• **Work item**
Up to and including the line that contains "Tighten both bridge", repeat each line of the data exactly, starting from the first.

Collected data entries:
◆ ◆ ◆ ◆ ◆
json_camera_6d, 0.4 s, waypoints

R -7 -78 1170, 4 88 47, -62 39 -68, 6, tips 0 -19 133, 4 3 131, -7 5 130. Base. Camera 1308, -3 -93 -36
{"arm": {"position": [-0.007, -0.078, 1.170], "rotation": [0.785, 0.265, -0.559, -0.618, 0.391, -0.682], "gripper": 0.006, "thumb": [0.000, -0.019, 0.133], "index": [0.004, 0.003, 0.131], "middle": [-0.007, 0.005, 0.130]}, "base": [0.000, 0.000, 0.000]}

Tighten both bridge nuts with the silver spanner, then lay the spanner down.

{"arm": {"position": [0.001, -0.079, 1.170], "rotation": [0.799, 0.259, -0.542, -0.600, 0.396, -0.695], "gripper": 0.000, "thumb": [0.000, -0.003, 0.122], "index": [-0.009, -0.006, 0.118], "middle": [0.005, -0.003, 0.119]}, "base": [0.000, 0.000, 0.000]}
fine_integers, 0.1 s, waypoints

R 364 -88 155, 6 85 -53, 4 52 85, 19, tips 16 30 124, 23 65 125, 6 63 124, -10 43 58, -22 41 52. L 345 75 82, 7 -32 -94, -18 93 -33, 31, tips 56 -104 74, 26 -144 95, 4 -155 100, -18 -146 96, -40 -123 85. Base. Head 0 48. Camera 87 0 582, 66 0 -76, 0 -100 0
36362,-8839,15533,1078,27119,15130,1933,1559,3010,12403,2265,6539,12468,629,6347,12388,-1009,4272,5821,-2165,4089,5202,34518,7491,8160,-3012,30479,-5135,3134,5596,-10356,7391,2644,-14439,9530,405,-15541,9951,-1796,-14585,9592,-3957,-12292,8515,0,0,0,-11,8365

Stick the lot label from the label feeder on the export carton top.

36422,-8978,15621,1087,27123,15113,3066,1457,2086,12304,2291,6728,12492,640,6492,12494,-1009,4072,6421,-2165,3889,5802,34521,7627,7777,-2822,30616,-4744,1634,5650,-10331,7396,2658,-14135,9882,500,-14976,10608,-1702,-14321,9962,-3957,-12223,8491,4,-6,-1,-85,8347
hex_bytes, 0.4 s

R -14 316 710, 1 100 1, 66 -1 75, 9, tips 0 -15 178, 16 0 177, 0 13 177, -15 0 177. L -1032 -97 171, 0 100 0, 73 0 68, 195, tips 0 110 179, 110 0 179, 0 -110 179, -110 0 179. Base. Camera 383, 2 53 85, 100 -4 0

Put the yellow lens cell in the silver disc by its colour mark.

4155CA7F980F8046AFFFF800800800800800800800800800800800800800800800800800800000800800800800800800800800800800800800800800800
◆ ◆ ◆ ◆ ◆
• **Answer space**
json_camera_6d, 0.4 s, waypoints

R -7 -78 1170, 4 88 47, -62 39 -68, 6, tips 0 -19 133, 4 3 131, -7 5 130. Base. Camera 1308, -3 -93 -36
{"arm": {"position": [-0.007, -0.078, 1.170], "rotation": [0.785, 0.265, -0.559, -0.618, 0.391, -0.682], "gripper": 0.006, "thumb": [0.000, -0.019, 0.133], "index": [0.004, 0.003, 0.131], "middle": [-0.007, 0.005, 0.130]}, "base": [0.000, 0.000, 0.000]}

Tighten both bridge nuts with the silver spanner, then lay the spanner down.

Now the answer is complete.